Che non ha risparmiato e non risparmia alcuni miei concittadini isolani, naturalmente. Che ritengono inutile detta tratta, anzi dannosa. Non mi dilungo sui presunti motivi per carità di patria.
Provo invece a tornare sull’idea della Grande Procida.
Molti montesi si sentono, ora, cittadini, nella metropoli di terraferma. Hanno esercitato maggiore attitudine imprenditoriale e commerciale e vedono la nostra isola non come madre, ma come luogo del passato. Troppi procidani hanno anche loro rimosso il proprio passato e considerano i montesi dei “parvenu” che, per fare cocciutamente sopravvivere una tradizione armatoriale, hanno cercato ogni genere di mercato, in ogni genere di posto del mondo. I procidani invece sono rimasti “Signori”, soprattutto perché negli anni 60 hanno trovato il petrolio. Non nel proprio territorio né nel mare circostante, bensì quello delle petroliere. La valenza marinara che accomuna i due popoli (in realtà si tratta dello stesso popolo) è stata, quindi, investita in attitudini diverse. Procida continua a sfornare eccellenti ufficiali e il Monte continua ad alimentare la fiammella della armatoria.

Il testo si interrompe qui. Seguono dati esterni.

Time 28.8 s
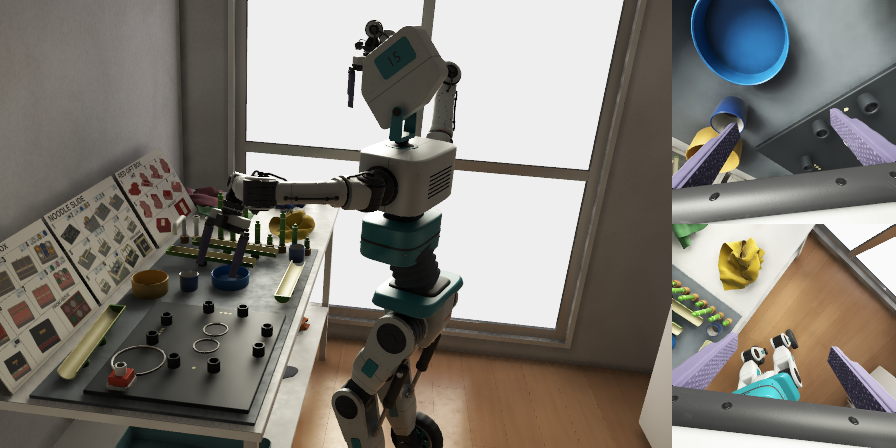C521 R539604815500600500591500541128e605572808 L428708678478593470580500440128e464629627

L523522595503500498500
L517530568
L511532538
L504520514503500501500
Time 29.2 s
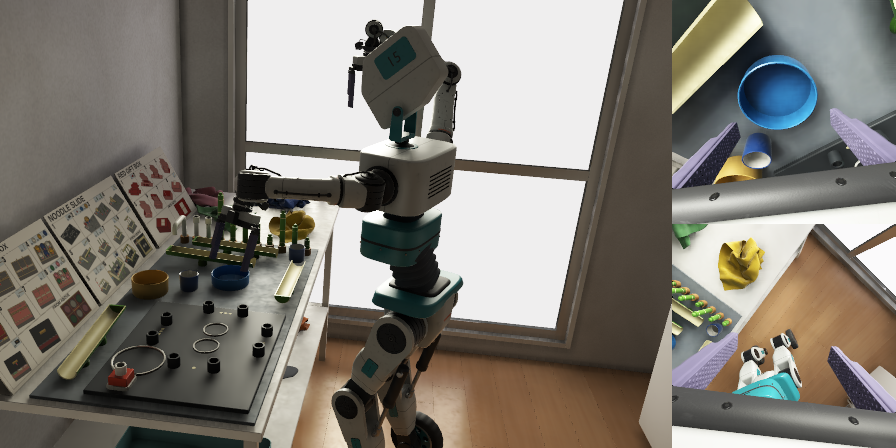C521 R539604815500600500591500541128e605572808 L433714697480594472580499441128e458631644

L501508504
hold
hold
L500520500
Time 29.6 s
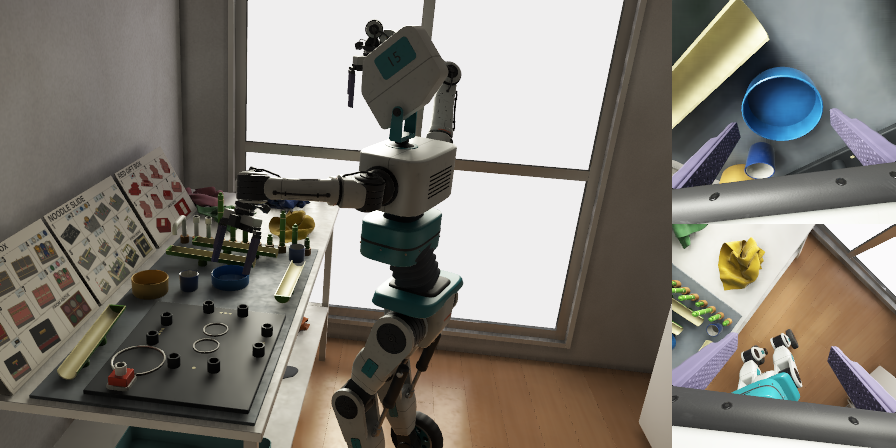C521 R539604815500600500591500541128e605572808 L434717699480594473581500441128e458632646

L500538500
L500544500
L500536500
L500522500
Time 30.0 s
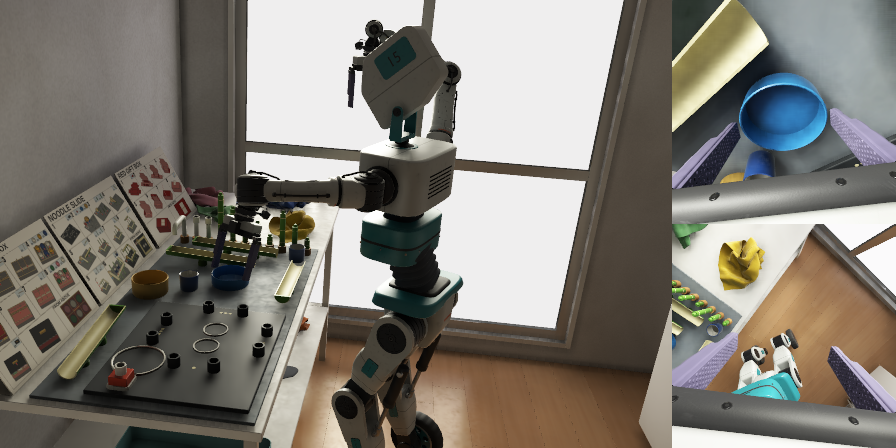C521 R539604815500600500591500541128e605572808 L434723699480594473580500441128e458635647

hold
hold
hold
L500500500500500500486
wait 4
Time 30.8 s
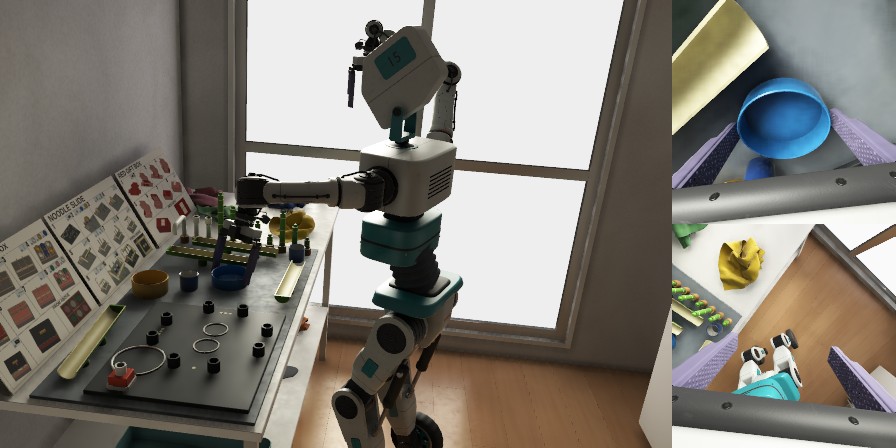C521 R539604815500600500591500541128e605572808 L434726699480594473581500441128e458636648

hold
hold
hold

Il mare, la navigazione, il talento marinaro sono i tratti comuni del popolo procidano (isolano o montese).
E sono anche il tratto distintivo della identità di questo unico territorio UNITO dal mare che la Storia ha voluto essere il depositario finale, forse il custode, di tutta la incredibile storia flegrea.
La Storia flegrea parte da Cuma e, subito dopo, da Miseno. Quella grande Storia, unica al mondo, dei Campi Flegrei, culla della civiltà classica.

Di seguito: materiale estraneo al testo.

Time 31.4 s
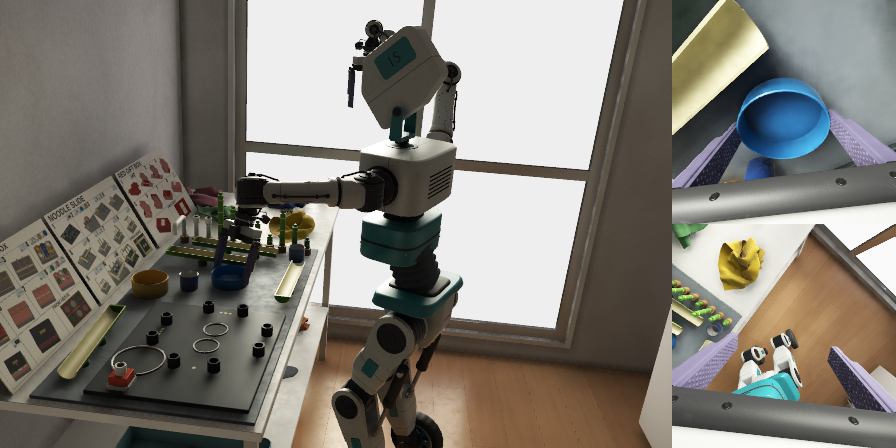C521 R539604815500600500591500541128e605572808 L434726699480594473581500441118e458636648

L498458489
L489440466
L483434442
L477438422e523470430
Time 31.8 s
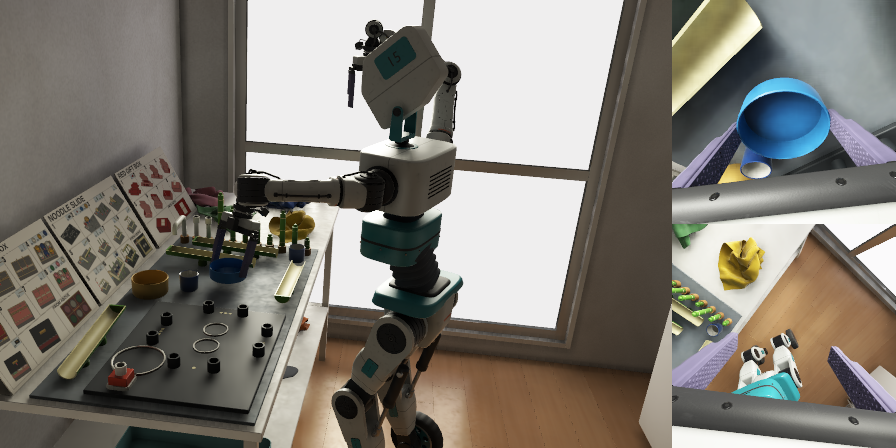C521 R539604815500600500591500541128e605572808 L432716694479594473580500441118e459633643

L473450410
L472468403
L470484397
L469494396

Il Monte era sicuramente un luogo eccellente di osservazione nel cuore del Mare Tirreno ed è probabile sia stato un avamposto della antica Cuma, come Miseno divenne il fulcro della sapienza e potenza della marineria greca e romana. Se il Monte di Procida aspirava ad essere la “Nuova Cuma” (tale fu il nome proposto da alcuni montesi all’epoca della separazione del Comune da quello di Procida), Procida può vantare di essere la Nuova Miseno. Infatti le fonti storiche concordano sul fatto che la Procida medievale fu “fondata” dagli abitanti di Miseno che sfuggirono alla invasione ed occupazione saracena.

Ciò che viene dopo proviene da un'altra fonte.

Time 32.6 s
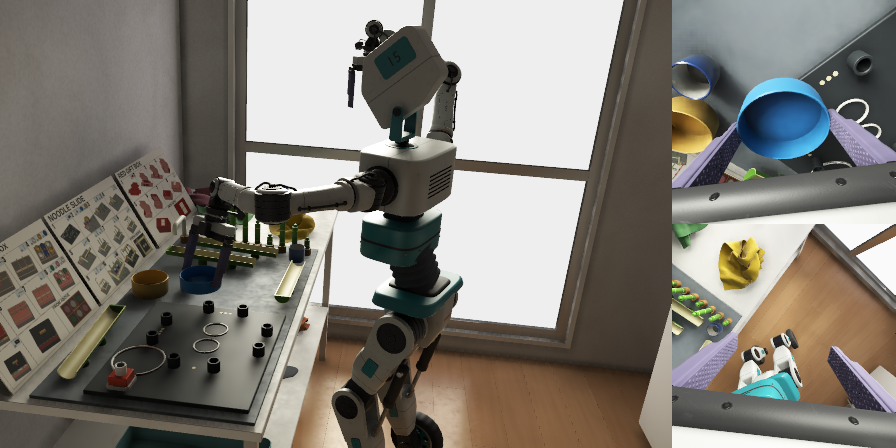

Naturalmente le città di Partenope (Napoli, che fu “fondata” come una Nuova Cuma) e di Puteoli (l’odierna Pozzuoli) sono le città che, in terraferma, hanno maggiormente sviluppato (nei secoli e nella contaminazione con altre culture e successive dominazioni) le potenzialità culturali ed economiche di Cuma e di Miseno e di tutto quell’irripetibile coacervo di energie, di risorse e di conoscenze che fu l’area dei Campi Flegrei.
Fu almeno dall’anno mille (nel periodo che gli storici definiscono Basso Medioevo, ma che segna già, almeno nei nostri territori, l’inizio della rinascita “umanistica”) che i territori della “Grande Procida” ( Procida e Monte di Procida) sono governati da un unico signore: della famiglia dei “da Procida”.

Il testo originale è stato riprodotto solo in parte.